Sí, como dice el título, no tengo nada que decir, pero me apetecía escribir algo. Podría a ponerme a escribir John Wohl y así no poner mamarrachadas aquí, pero vamos, en media hora me marcho y a John Wohl le suelo dedicar un mínimo de dos horas por vez, de modo que el factor tiempo está en mi contra. Así, que he dicho, más o menos tardas media hora en escribir un post del blog, y mirad, he terminado escribiendo uno.
Podría explicaros mi nueva teoría sobre el universo que no tiene ninguna base matemática ni está desarroyada (podría usarla de tesis doctoral
) pero está basada en la teoría de cuerdas y en la teoría sobre el universo de Shun (expuesta en su blog). Pero no creáis que la voy a explicar ahora. No, No, no me apetece, quizá otro día, o quizá nunca.
También podría explicaros lo que voy a hacer esta tarde, pero tampoco me apetece, además no creo que os interese lo que haga en mi tiempo libre. Como diría Kabe, “escribir por placer, o en este caso, por aburrimiento”. Y mirad que si lo estoy llevando a cabo que en todo lo que he escrito todavía no he dicho nada, ni lo voy a decir, así que si no quieres seguir leyendo el post, déjalo, no te vas a perder nada, porque no tengo nada que decir.
Podría hablar de los casos en los que la gente escribe por escribir, como es este, bueno, pero luego hay gente que lo vende y se convierte en un best-seller de esos. No sé para qué ahce eso la gente, si no tienes nada que dicer, ¿para qué escribes? Lo sé, lo sé: me podría aplicar esa crítica a mí mismo, pero la verdad, en este blog escribo lo que me salga de la polla, que para algo es mio. Nos ha jodido, como si yo mismo me tedría que decir lo que puedo escribir y lo que no, faltaría más, así, que seguiré escribiendo algo más, pero que sepáis que no tengo nada que decir.

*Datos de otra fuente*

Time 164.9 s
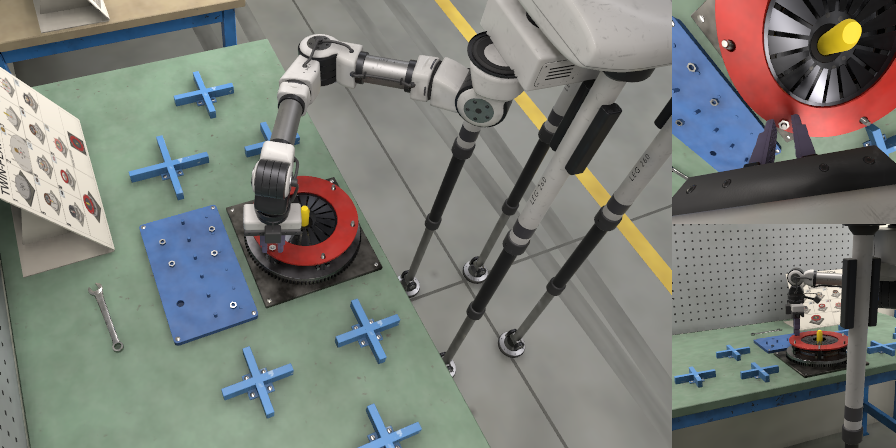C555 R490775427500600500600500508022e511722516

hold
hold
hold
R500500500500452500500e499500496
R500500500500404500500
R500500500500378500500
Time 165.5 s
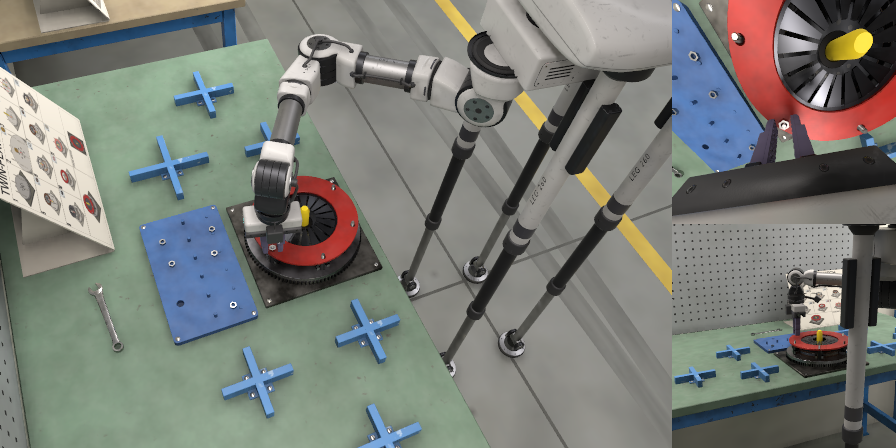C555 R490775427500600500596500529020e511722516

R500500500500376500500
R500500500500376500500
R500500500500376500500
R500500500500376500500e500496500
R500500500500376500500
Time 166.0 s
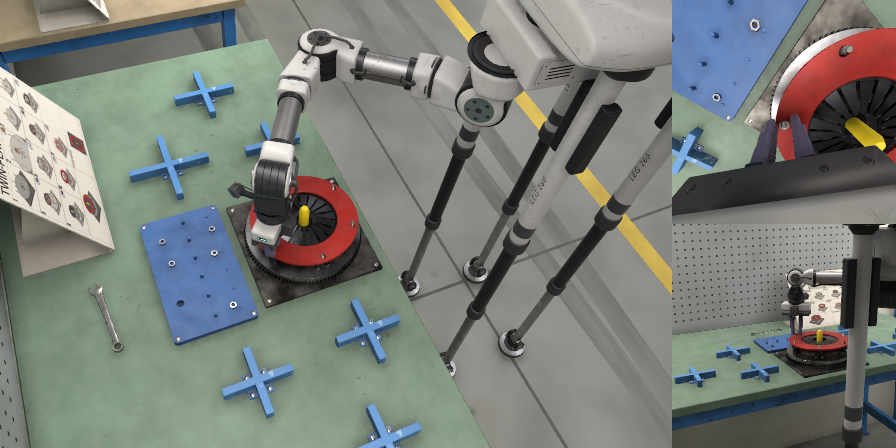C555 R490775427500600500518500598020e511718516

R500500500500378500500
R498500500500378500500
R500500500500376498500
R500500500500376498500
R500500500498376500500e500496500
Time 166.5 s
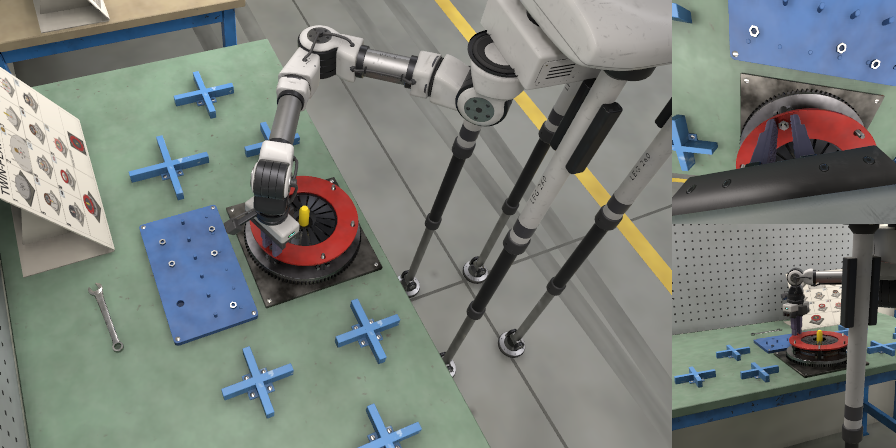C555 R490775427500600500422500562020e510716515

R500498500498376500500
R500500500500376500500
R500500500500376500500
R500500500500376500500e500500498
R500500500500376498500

Aunque eso de “no tengo nada que decir” quizá sea más “no quiero decir nada”, proque sí podría exponeros alguna paranoia que se me pase por la cabeza, explicar mi punto de vista de alguna cosa insustancial o transcendente y hacer que parezca transcendente o insustancial, o podría hablar sobre algún tema de actualidad creando un curioso y entretenído artículo de opinión, pero vamos, podría hacer tantas cosas, pero no quiero. Sí, realemnte es porque no quiero. No os hechéis las manos a la cabeza, es mejor decir que no quiero, que lamentarse después por no haberlo hecho porque no me apetecía. Así que ya ves.

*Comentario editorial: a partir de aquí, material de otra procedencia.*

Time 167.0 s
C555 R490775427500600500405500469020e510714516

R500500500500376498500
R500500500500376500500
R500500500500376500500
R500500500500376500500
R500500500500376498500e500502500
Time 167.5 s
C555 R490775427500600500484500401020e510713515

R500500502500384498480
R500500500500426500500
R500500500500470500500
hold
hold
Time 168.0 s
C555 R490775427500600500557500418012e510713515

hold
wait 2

Ya que no estoy escribiendo nada, podría poner una bonita foto acompañando estas letras sin sentido, pero no lo voy a hacer. Además sin razón, no lo voy a hacer y ya está. ¿Para qué quiero poner una foto junto a unos párrafos que no dicen nada? Esto podría considerarse la mayor mierda escrita (bueno, hay muchos best-seller) y creo que ni siquiera se merecería ese calificativo, porque esto es lo que yo llamo palabras huecas. Quizá un psicoanalista podría deducir mi personalidad, mis traumas infantiles, las complicaciones de mi vida, el estrés al que estoy sometido o lo que me pesa el huevo izquierdo, pero bueno, esto más que nada es por ablandar un poco el teclado que este verano se ha puesto muy duro… podría hacer conjeturas sobre por qué está duro el teclado, pero creo que me extralimitaría en decir algo, por eso, no lo voy a hacer, y seguiré sin escribir nada porque como ya he dicho, no tengo nada que decir.

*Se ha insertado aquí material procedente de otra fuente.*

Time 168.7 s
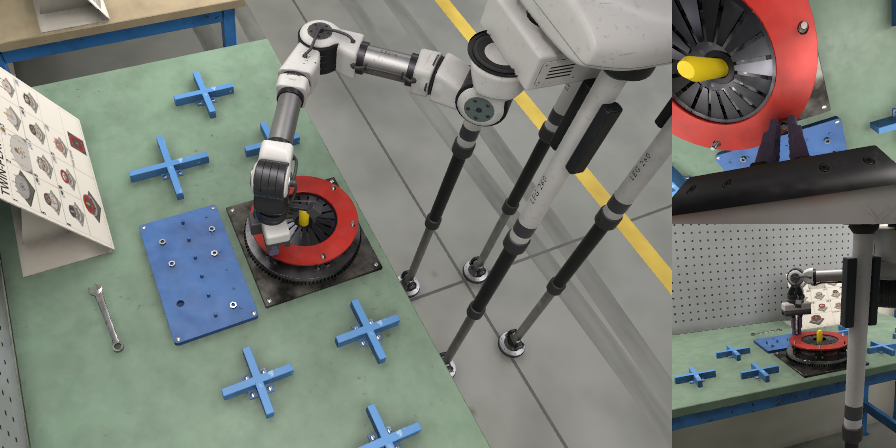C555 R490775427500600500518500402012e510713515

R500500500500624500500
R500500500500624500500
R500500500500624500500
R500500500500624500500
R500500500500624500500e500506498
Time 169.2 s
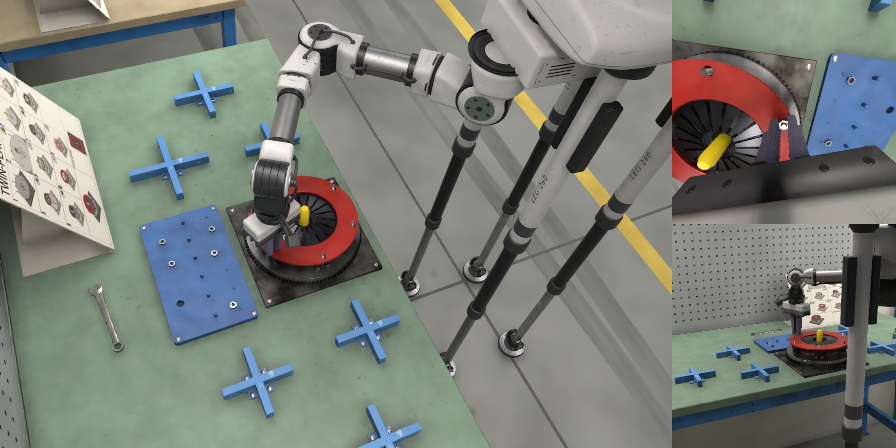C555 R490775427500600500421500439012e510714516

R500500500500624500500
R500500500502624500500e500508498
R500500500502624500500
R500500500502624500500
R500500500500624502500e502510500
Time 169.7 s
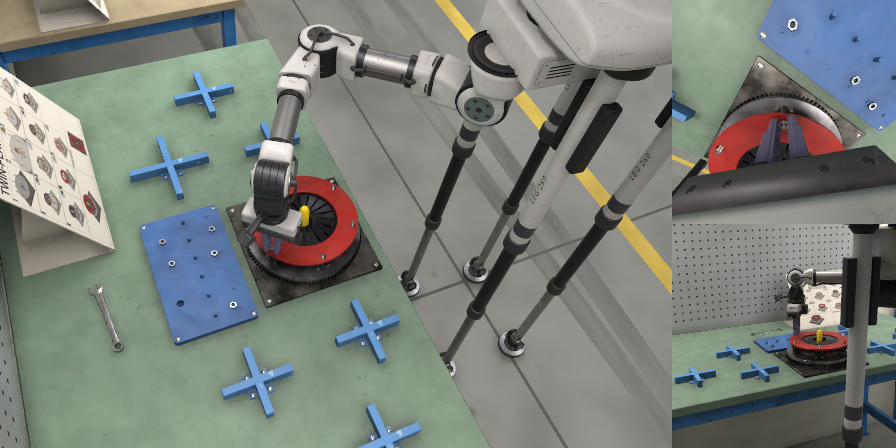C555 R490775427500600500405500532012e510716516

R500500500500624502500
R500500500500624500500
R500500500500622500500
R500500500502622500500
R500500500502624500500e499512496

No creáis ni empecéis a pensar que hay algo escondido en estas palabras, porque no, no hay nada, os estáis leyendo todo esto, no sé por qué, pero el que avisa no es traidor, es avisador. He dicho antes que aquí no pone nada y aún así, aquí estáis, leyendo, podría ser interesante analizar por qué la gente hace eso. Me refiero a leer cosas que no tienen sustancia, que no dice nada, sobre todo cuando está avisado de ante mano. ¡Uy! Casi lo hago otra vez, casi hablo de algo.
Ya me ha dado la hora, ahora he de irme. Mira, al final sí que os he informado de algo, aunque no sirva de nada. Felicidades, has llegado al final, recuérdame que te invite a un chupa chus.